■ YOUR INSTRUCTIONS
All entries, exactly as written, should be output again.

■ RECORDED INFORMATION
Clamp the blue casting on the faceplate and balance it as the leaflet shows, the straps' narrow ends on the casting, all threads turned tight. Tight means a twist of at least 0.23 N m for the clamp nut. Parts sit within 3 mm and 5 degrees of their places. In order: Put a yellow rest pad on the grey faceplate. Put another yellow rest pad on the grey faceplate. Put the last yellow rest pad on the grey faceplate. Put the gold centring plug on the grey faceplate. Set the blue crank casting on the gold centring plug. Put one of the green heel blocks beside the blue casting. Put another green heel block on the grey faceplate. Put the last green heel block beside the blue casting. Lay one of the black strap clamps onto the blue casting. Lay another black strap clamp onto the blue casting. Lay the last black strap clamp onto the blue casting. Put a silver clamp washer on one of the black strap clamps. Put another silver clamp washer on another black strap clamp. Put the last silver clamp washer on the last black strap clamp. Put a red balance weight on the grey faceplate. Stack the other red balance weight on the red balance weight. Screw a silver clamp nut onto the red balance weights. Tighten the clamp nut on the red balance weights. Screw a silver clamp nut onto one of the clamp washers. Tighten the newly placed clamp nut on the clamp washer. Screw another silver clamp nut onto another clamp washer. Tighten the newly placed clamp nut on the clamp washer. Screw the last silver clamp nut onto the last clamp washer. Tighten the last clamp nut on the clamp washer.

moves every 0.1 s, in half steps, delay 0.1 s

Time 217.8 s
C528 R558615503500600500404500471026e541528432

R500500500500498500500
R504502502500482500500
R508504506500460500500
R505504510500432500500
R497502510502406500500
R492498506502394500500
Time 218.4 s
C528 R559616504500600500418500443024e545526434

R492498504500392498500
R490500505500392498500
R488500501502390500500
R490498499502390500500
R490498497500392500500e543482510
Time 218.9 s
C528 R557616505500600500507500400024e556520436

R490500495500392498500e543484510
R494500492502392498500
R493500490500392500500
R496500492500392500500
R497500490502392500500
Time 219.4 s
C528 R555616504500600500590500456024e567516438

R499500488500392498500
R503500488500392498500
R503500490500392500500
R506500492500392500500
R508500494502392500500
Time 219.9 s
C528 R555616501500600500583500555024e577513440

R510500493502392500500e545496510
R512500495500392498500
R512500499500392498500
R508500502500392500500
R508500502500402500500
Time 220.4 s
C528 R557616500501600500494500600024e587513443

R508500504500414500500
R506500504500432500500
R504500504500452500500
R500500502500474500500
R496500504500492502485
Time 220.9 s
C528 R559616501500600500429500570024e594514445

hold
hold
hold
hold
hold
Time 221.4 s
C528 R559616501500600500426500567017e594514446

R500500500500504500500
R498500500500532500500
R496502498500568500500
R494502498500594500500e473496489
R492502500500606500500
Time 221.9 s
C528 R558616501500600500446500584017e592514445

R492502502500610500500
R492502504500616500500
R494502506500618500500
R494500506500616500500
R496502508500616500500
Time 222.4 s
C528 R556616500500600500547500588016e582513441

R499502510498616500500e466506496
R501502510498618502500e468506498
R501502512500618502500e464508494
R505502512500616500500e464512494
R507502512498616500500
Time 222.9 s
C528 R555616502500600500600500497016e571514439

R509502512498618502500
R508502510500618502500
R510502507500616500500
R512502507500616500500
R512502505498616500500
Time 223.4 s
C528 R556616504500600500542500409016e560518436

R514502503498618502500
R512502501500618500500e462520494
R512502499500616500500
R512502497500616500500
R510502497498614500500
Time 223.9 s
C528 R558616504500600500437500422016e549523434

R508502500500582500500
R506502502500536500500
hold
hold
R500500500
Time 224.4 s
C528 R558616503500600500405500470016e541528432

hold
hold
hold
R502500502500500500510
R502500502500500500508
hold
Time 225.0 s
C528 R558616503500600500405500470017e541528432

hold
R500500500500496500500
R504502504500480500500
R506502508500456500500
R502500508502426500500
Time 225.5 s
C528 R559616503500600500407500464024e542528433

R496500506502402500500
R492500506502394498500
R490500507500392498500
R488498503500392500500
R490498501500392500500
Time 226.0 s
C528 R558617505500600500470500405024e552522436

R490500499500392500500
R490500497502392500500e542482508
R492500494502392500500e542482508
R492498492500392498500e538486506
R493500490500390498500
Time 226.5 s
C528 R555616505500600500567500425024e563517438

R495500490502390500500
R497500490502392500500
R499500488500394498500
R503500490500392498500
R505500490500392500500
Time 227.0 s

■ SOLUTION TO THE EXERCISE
Clamp the blue casting on the faceplate and balance it as the leaflet shows, the straps' narrow ends on the casting, all threads turned tight. Tight means a twist of at least 0.23 N m for the clamp nut. Parts sit within 3 mm and 5 degrees of their places. In order: Put a yellow rest pad on the grey faceplate. Put another yellow rest pad on the grey faceplate. Put the last yellow rest pad on the grey faceplate. Put the gold centring plug on the grey faceplate. Set the blue crank casting on the gold centring plug. Put one of the green heel blocks beside the blue casting. Put another green heel block on the grey faceplate. Put the last green heel block beside the blue casting. Lay one of the black strap clamps onto the blue casting. Lay another black strap clamp onto the blue casting. Lay the last black strap clamp onto the blue casting. Put a silver clamp washer on one of the black strap clamps. Put another silver clamp washer on another black strap clamp. Put the last silver clamp washer on the last black strap clamp. Put a red balance weight on the grey faceplate. Stack the other red balance weight on the red balance weight. Screw a silver clamp nut onto the red balance weights. Tighten the clamp nut on the red balance weights. Screw a silver clamp nut onto one of the clamp washers. Tighten the newly placed clamp nut on the clamp washer. Screw another silver clamp nut onto another clamp washer. Tighten the newly placed clamp nut on the clamp washer. Screw the last silver clamp nut onto the last clamp washer. Tighten the last clamp nut on the clamp washer.

moves every 0.1 s, in half steps, delay 0.1 s

Time 217.8 s
C528 R558615503500600500404500471026e541528432

R500500500500498500500
R504502502500482500500
R508504506500460500500
R505504510500432500500
R497502510502406500500
R492498506502394500500
Time 218.4 s
C528 R559616504500600500418500443024e545526434

R492498504500392498500
R490500505500392498500
R488500501502390500500
R490498499502390500500
R490498497500392500500e543482510
Time 218.9 s
C528 R557616505500600500507500400024e556520436

R490500495500392498500e543484510
R494500492502392498500
R493500490500392500500
R496500492500392500500
R497500490502392500500
Time 219.4 s
C528 R555616504500600500590500456024e567516438

R499500488500392498500
R503500488500392498500
R503500490500392500500
R506500492500392500500
R508500494502392500500
Time 219.9 s
C528 R555616501500600500583500555024e577513440

R510500493502392500500e545496510
R512500495500392498500
R512500499500392498500
R508500502500392500500
R508500502500402500500
Time 220.4 s
C528 R557616500501600500494500600024e587513443

R508500504500414500500
R506500504500432500500
R504500504500452500500
R500500502500474500500
R496500504500492502485
Time 220.9 s
C528 R559616501500600500429500570024e594514445

hold
hold
hold
hold
hold
Time 221.4 s
C528 R559616501500600500426500567017e594514446

R500500500500504500500
R498500500500532500500
R496502498500568500500
R494502498500594500500e473496489
R492502500500606500500
Time 221.9 s
C528 R558616501500600500446500584017e592514445

R492502502500610500500
R492502504500616500500
R494502506500618500500
R494500506500616500500
R496502508500616500500
Time 222.4 s
C528 R556616500500600500547500588016e582513441

R499502510498616500500e466506496
R501502510498618502500e468506498
R501502512500618502500e464508494
R505502512500616500500e464512494
R507502512498616500500
Time 222.9 s
C528 R555616502500600500600500497016e571514439

R509502512498618502500
R508502510500618502500
R510502507500616500500
R512502507500616500500
R512502505498616500500
Time 223.4 s
C528 R556616504500600500542500409016e560518436

R514502503498618502500
R512502501500618500500e462520494
R512502499500616500500
R512502497500616500500
R510502497498614500500
Time 223.9 s
C528 R558616504500600500437500422016e549523434

R508502500500582500500
R506502502500536500500
hold
hold
R500500500
Time 224.4 s
C528 R558616503500600500405500470016e541528432

hold
hold
hold
R502500502500500500510
R502500502500500500508
hold
Time 225.0 s
C528 R558616503500600500405500470017e541528432

hold
R500500500500496500500
R504502504500480500500
R506502508500456500500
R502500508502426500500
Time 225.5 s
C528 R559616503500600500407500464024e542528433

R496500506502402500500
R492500506502394498500
R490500507500392498500
R488498503500392500500
R490498501500392500500
Time 226.0 s
C528 R558617505500600500470500405024e552522436

R490500499500392500500
R490500497502392500500e542482508
R492500494502392500500e542482508
R492498492500392498500e538486506
R493500490500390498500
Time 226.5 s
C528 R555616505500600500567500425024e563517438

R495500490502390500500
R497500490502392500500
R499500488500394498500
R503500490500392498500
R505500490500392500500
Time 227.0 s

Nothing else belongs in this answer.